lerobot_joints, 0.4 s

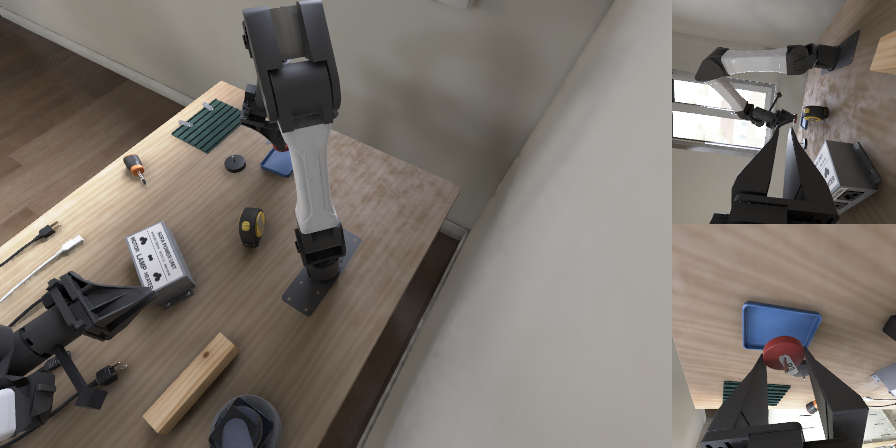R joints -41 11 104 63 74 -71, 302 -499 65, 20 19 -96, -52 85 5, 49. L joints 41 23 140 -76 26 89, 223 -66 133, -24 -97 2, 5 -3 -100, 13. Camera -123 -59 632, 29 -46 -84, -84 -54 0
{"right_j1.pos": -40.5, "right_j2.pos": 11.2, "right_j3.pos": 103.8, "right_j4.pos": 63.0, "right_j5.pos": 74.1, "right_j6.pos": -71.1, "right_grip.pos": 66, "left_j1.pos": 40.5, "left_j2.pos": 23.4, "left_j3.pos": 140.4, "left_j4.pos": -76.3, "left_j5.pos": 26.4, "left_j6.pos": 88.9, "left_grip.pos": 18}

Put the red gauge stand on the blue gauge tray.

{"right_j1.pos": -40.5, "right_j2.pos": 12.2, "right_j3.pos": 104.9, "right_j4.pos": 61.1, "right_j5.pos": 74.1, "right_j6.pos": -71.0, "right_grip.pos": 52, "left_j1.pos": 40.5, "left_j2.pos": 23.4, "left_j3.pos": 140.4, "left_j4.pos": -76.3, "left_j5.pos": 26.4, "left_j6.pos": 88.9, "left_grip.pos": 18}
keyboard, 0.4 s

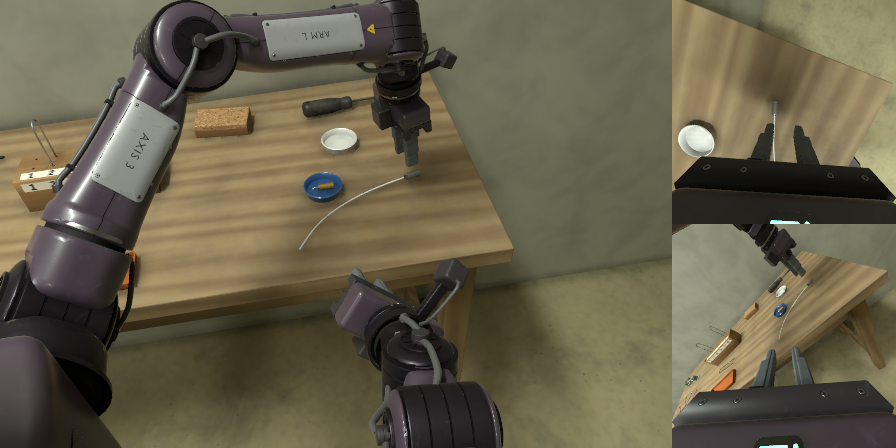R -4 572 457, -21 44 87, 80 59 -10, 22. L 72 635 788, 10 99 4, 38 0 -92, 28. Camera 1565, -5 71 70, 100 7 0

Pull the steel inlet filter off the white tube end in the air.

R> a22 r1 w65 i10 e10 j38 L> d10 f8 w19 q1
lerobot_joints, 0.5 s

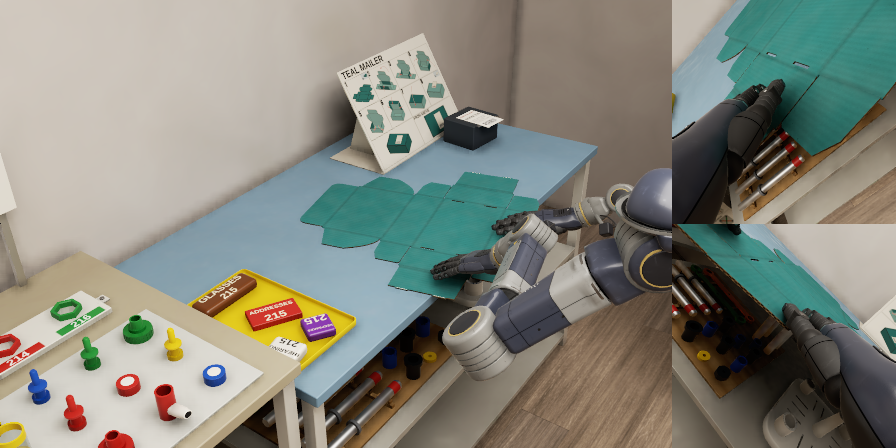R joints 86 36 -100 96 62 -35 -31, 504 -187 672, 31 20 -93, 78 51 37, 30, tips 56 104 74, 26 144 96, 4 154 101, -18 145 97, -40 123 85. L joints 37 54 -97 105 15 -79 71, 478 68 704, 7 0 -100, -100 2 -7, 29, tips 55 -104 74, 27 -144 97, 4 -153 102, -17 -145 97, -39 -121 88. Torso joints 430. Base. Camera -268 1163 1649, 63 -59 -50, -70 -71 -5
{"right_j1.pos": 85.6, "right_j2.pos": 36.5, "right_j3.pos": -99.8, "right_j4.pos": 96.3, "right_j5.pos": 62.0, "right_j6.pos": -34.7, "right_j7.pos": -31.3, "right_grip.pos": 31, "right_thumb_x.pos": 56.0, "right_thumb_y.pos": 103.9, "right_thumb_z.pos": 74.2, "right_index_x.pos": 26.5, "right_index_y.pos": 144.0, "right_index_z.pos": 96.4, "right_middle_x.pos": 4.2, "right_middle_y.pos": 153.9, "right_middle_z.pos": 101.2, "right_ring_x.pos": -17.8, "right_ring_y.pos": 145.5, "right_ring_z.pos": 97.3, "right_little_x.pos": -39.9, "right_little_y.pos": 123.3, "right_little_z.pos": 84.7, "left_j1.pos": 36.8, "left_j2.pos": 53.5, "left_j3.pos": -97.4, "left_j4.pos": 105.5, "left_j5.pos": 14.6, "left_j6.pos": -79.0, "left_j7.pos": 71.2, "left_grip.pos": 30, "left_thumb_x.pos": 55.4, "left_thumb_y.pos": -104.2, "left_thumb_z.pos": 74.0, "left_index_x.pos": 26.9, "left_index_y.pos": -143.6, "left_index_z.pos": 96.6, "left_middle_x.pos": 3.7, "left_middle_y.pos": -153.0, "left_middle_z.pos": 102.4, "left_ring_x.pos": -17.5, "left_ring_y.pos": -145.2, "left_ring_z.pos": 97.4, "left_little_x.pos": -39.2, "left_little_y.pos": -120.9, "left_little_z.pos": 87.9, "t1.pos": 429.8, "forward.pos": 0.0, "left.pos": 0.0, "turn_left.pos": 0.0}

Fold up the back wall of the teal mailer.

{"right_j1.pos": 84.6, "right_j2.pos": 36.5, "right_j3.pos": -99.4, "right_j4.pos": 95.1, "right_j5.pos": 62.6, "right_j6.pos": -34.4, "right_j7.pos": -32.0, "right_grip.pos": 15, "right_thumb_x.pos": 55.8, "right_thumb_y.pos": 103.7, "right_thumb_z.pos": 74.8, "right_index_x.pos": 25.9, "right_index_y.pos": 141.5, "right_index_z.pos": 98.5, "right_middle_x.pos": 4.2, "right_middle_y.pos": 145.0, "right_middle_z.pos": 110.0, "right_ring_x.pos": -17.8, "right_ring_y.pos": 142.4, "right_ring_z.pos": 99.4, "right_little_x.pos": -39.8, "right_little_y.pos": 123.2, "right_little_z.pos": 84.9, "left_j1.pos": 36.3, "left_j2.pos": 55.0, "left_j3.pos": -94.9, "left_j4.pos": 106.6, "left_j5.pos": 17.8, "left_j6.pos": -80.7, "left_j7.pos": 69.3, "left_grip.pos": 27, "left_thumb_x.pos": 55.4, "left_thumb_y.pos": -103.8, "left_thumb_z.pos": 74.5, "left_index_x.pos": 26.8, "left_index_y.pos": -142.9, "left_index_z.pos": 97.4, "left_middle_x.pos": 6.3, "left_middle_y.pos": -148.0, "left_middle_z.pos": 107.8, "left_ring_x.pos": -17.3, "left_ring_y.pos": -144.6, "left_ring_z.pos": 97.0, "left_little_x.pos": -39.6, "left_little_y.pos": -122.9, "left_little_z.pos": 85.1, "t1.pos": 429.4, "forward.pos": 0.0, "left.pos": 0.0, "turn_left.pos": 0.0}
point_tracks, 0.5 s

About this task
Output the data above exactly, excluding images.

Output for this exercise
lerobot_joints, 0.4 s

R joints -41 11 104 63 74 -71, 302 -499 65, 20 19 -96, -52 85 5, 49. L joints 41 23 140 -76 26 89, 223 -66 133, -24 -97 2, 5 -3 -100, 13. Camera -123 -59 632, 29 -46 -84, -84 -54 0
{"right_j1.pos": -40.5, "right_j2.pos": 11.2, "right_j3.pos": 103.8, "right_j4.pos": 63.0, "right_j5.pos": 74.1, "right_j6.pos": -71.1, "right_grip.pos": 66, "left_j1.pos": 40.5, "left_j2.pos": 23.4, "left_j3.pos": 140.4, "left_j4.pos": -76.3, "left_j5.pos": 26.4, "left_j6.pos": 88.9, "left_grip.pos": 18}

Put the red gauge stand on the blue gauge tray.

{"right_j1.pos": -40.5, "right_j2.pos": 12.2, "right_j3.pos": 104.9, "right_j4.pos": 61.1, "right_j5.pos": 74.1, "right_j6.pos": -71.0, "right_grip.pos": 52, "left_j1.pos": 40.5, "left_j2.pos": 23.4, "left_j3.pos": 140.4, "left_j4.pos": -76.3, "left_j5.pos": 26.4, "left_j6.pos": 88.9, "left_grip.pos": 18}
keyboard, 0.4 s

R -4 572 457, -21 44 87, 80 59 -10, 22. L 72 635 788, 10 99 4, 38 0 -92, 28. Camera 1565, -5 71 70, 100 7 0

Pull the steel inlet filter off the white tube end in the air.

R> a22 r1 w65 i10 e10 j38 L> d10 f8 w19 q1
lerobot_joints, 0.5 s

R joints 86 36 -100 96 62 -35 -31, 504 -187 672, 31 20 -93, 78 51 37, 30, tips 56 104 74, 26 144 96, 4 154 101, -18 145 97, -40 123 85. L joints 37 54 -97 105 15 -79 71, 478 68 704, 7 0 -100, -100 2 -7, 29, tips 55 -104 74, 27 -144 97, 4 -153 102, -17 -145 97, -39 -121 88. Torso joints 430. Base. Camera -268 1163 1649, 63 -59 -50, -70 -71 -5
{"right_j1.pos": 85.6, "right_j2.pos": 36.5, "right_j3.pos": -99.8, "right_j4.pos": 96.3, "right_j5.pos": 62.0, "right_j6.pos": -34.7, "right_j7.pos": -31.3, "right_grip.pos": 31, "right_thumb_x.pos": 56.0, "right_thumb_y.pos": 103.9, "right_thumb_z.pos": 74.2, "right_index_x.pos": 26.5, "right_index_y.pos": 144.0, "right_index_z.pos": 96.4, "right_middle_x.pos": 4.2, "right_middle_y.pos": 153.9, "right_middle_z.pos": 101.2, "right_ring_x.pos": -17.8, "right_ring_y.pos": 145.5, "right_ring_z.pos": 97.3, "right_little_x.pos": -39.9, "right_little_y.pos": 123.3, "right_little_z.pos": 84.7, "left_j1.pos": 36.8, "left_j2.pos": 53.5, "left_j3.pos": -97.4, "left_j4.pos": 105.5, "left_j5.pos": 14.6, "left_j6.pos": -79.0, "left_j7.pos": 71.2, "left_grip.pos": 30, "left_thumb_x.pos": 55.4, "left_thumb_y.pos": -104.2, "left_thumb_z.pos": 74.0, "left_index_x.pos": 26.9, "left_index_y.pos": -143.6, "left_index_z.pos": 96.6, "left_middle_x.pos": 3.7, "left_middle_y.pos": -153.0, "left_middle_z.pos": 102.4, "left_ring_x.pos": -17.5, "left_ring_y.pos": -145.2, "left_ring_z.pos": 97.4, "left_little_x.pos": -39.2, "left_little_y.pos": -120.9, "left_little_z.pos": 87.9, "t1.pos": 429.8, "forward.pos": 0.0, "left.pos": 0.0, "turn_left.pos": 0.0}

Fold up the back wall of the teal mailer.

{"right_j1.pos": 84.6, "right_j2.pos": 36.5, "right_j3.pos": -99.4, "right_j4.pos": 95.1, "right_j5.pos": 62.6, "right_j6.pos": -34.4, "right_j7.pos": -32.0, "right_grip.pos": 15, "right_thumb_x.pos": 55.8, "right_thumb_y.pos": 103.7, "right_thumb_z.pos": 74.8, "right_index_x.pos": 25.9, "right_index_y.pos": 141.5, "right_index_z.pos": 98.5, "right_middle_x.pos": 4.2, "right_middle_y.pos": 145.0, "right_middle_z.pos": 110.0, "right_ring_x.pos": -17.8, "right_ring_y.pos": 142.4, "right_ring_z.pos": 99.4, "right_little_x.pos": -39.8, "right_little_y.pos": 123.2, "right_little_z.pos": 84.9, "left_j1.pos": 36.3, "left_j2.pos": 55.0, "left_j3.pos": -94.9, "left_j4.pos": 106.6, "left_j5.pos": 17.8, "left_j6.pos": -80.7, "left_j7.pos": 69.3, "left_grip.pos": 27, "left_thumb_x.pos": 55.4, "left_thumb_y.pos": -103.8, "left_thumb_z.pos": 74.5, "left_index_x.pos": 26.8, "left_index_y.pos": -142.9, "left_index_z.pos": 97.4, "left_middle_x.pos": 6.3, "left_middle_y.pos": -148.0, "left_middle_z.pos": 107.8, "left_ring_x.pos": -17.3, "left_ring_y.pos": -144.6, "left_ring_z.pos": 97.0, "left_little_x.pos": -39.6, "left_little_y.pos": -122.9, "left_little_z.pos": 85.1, "t1.pos": 429.4, "forward.pos": 0.0, "left.pos": 0.0, "turn_left.pos": 0.0}
point_tracks, 0.5 s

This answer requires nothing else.